Graphical representation of the proposed methodology.

2.1 Data quality routine and input features

To ensure the validity of the data used for model development and performance evaluation, we implemented an initial data quality routine (DQR) on the acquired datasets. Before proceeding with further analyses, a thorough examination of the recorded data was conducted to identify and rectify inconsistencies and gaps. The developed DQR includes a range of algorithms and techniques to address various data issues, such as missing and incorrect data, duplicate records, outliers, and outages. Additionally, it incorporates data filtering to restrict measurements to daylight hours and employs data correction methods to rectify missing data points that fall below a 10% threshold. In cases where missing rates exceed 10%, we utilize data deletion. These procedures are augmented by data inference techniques, enhancing the overall data completeness and reliability. These periodic data checks are crucial for maintaining the high quality of the dataset used in constructing forecasting models [27].

2.2 XGBoost algorithm

XGBoost, is a machine learning method that is both powerful and efficient. It is a member of the gradient boosting family of algorithms. It is capable of handling a wide variety of tasks, including classification, regression, and ranking, thanks to the design of its architecture. The principle of gradient boosting is at the heart of XGBoost. Gradient boosting entails iteratively developing an ensemble of weak prediction models and merging them to produce a powerful predictive model [26].
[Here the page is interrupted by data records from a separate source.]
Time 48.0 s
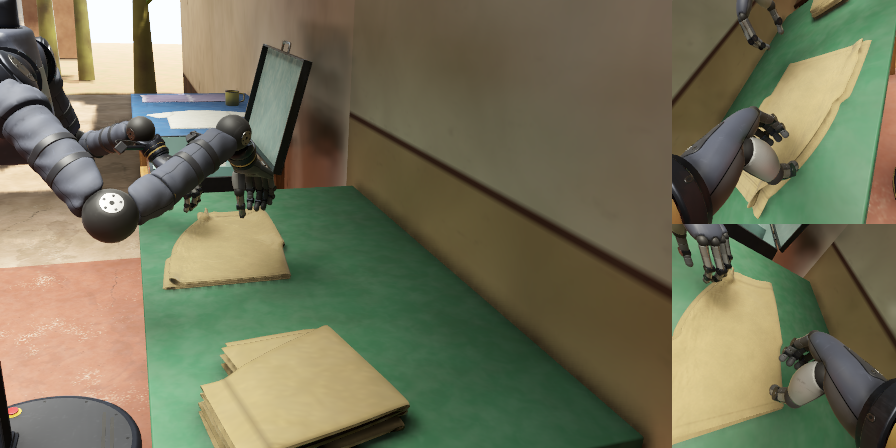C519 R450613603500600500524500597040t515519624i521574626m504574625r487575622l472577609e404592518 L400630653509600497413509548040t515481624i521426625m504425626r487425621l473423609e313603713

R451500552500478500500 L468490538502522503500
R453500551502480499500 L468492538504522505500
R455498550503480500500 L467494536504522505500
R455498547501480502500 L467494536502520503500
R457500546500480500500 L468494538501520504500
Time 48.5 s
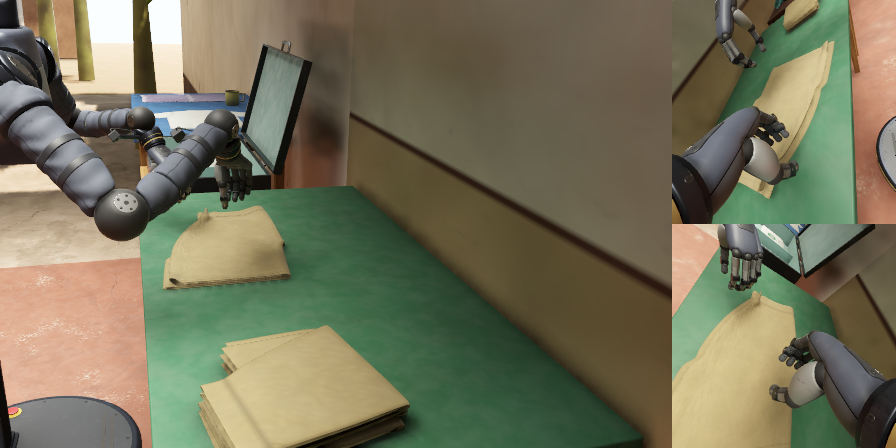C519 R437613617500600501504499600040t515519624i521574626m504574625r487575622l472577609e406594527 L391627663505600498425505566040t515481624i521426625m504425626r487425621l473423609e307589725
Initially, a base learner, commonly a decision tree, is established, and the method iteratively adds more trees to the ensemble. During each iteration, XGBoost aims to minimize a specific loss function by introducing decision trees that amend the errors made by preceding trees. Gradient descent guides this process, determining the direction and magnitude of adjustments needed at each stage.

Mathematically, during training, XGBoost optimizes the objective function by minimizing the sum of the loss function and a regularization term. The regularization term controls the model's complexity, while the loss function quantifies the difference between predicted values and actual labels. Regularization in XGBoost prevents overfitting and enhances the model's generalization capability. The regularization terms are derived based on L2 norms, adjusted according to the desired level of regularization.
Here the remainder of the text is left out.